Y para mantener la hegemonía cultural, los poderosos intentarán mantener a los militantes separados en sus respectivos territorios; que los ecologistas se ocupen del medio ambiente; los sindicatos del trabajo; las feministas de las mujeres; otras organizaciones de los impuestos y las finanzas. El peligro está en que se junten, en que comprendan que sus luchas no son más que una, que todo tiene que ver con el futuro de las personas y de su hábitat.

Los ricos y poderosos y sus amigos, si esto ocurre, estarán en peligro.

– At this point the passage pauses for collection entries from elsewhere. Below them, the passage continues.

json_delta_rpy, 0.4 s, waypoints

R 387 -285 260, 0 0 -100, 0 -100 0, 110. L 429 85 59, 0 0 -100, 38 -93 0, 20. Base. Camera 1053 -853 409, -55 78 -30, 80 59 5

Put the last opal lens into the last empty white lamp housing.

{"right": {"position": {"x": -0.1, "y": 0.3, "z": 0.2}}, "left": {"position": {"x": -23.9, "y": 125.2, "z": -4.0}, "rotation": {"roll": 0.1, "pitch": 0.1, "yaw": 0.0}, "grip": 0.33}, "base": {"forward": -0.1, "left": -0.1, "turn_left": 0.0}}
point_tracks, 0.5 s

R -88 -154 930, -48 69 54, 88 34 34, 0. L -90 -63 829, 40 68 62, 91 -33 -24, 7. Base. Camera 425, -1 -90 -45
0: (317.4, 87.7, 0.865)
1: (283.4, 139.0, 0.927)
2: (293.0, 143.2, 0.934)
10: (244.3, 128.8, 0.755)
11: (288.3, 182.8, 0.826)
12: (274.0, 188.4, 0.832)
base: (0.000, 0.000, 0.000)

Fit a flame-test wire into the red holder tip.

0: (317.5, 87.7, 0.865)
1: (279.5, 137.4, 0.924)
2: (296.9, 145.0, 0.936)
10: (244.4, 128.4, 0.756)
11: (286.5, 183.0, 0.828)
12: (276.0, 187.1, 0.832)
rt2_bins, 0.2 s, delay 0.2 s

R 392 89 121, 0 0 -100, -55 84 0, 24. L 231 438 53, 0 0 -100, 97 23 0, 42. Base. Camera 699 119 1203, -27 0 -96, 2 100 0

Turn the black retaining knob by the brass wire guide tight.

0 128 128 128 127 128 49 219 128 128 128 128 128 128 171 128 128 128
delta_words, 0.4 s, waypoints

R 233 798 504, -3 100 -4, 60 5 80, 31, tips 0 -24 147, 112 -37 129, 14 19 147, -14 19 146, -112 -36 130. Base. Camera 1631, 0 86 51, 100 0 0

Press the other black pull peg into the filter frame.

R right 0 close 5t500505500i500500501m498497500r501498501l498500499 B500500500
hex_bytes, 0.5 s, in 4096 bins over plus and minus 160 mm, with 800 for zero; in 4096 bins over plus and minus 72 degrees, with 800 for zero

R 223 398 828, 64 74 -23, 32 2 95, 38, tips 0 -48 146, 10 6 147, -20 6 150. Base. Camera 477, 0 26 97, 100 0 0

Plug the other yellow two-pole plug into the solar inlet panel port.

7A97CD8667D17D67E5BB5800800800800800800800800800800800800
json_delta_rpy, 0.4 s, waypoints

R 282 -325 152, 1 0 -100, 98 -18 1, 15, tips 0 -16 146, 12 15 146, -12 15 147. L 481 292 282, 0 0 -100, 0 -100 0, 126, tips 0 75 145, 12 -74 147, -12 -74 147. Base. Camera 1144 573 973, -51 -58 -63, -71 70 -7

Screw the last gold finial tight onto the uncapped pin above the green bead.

Sinopsis de El Informe Lugano II.

Ha pasado una década desde que la élite capitalista encargara a un grupo de sabios el primer Informe Lugano, texto que debía servir a quienes dirigen el sistema económico para seguir liderando el mundo según sus intereses. Aquella iniciativa, que calibró el futuro del planeta ante los retos medioambientales y de desigualdad social, ya anunció una inminente quiebra financiera de complejas consecuencias. Ya en plena crisis, la misma élite financiera vuelve a recurrir al grupo de sabios para buscar otra orientación clave: ¿cómo puede mantenerse a salvo el capitalismo tras haber generado un desequilibrio financiero a nivel global?, ¿cómo superar la crisis sin que se debilite el dominio de las élites que la provocaron? Las respuestas se encuentran en El Informe Lugano II, y que sirve de hoja de ruta al capitalismo para seguir controlando el mundo pese a los escollos de la crisis. En este camino, el texto aporta transparencia y lucidez a una crisis gestada por el capitalismo y de la que él ha logrado, por ahora, mantenerse a salvo. Recortes sociales, desmantelamiento del Estado de bienestar, permanencia disimulada de los paraísos fiscales, traspaso de las deudas privadas generadas por el enriquecido y apenas controlado sistema financiero al capital público… Las recetas propuestas, resumidas con crudeza y que la mayoría de gobiernos occidentales ya llevan años aplicando, plasman a su vez un retrato mordaz del desequilibrio que deben pagar los más vulnerables mientras los poderosos permanecen sin apenas despeinarse. Éste es un relato de ficción que detalla con precisión la estrategia que las élites deseaban que no se supiera nunca. Los hechos descritos son reales y proceden de fuentes veraces y bien informadas, mientras que el escenario en el que se desarrollan es una recreación inventada por la autora.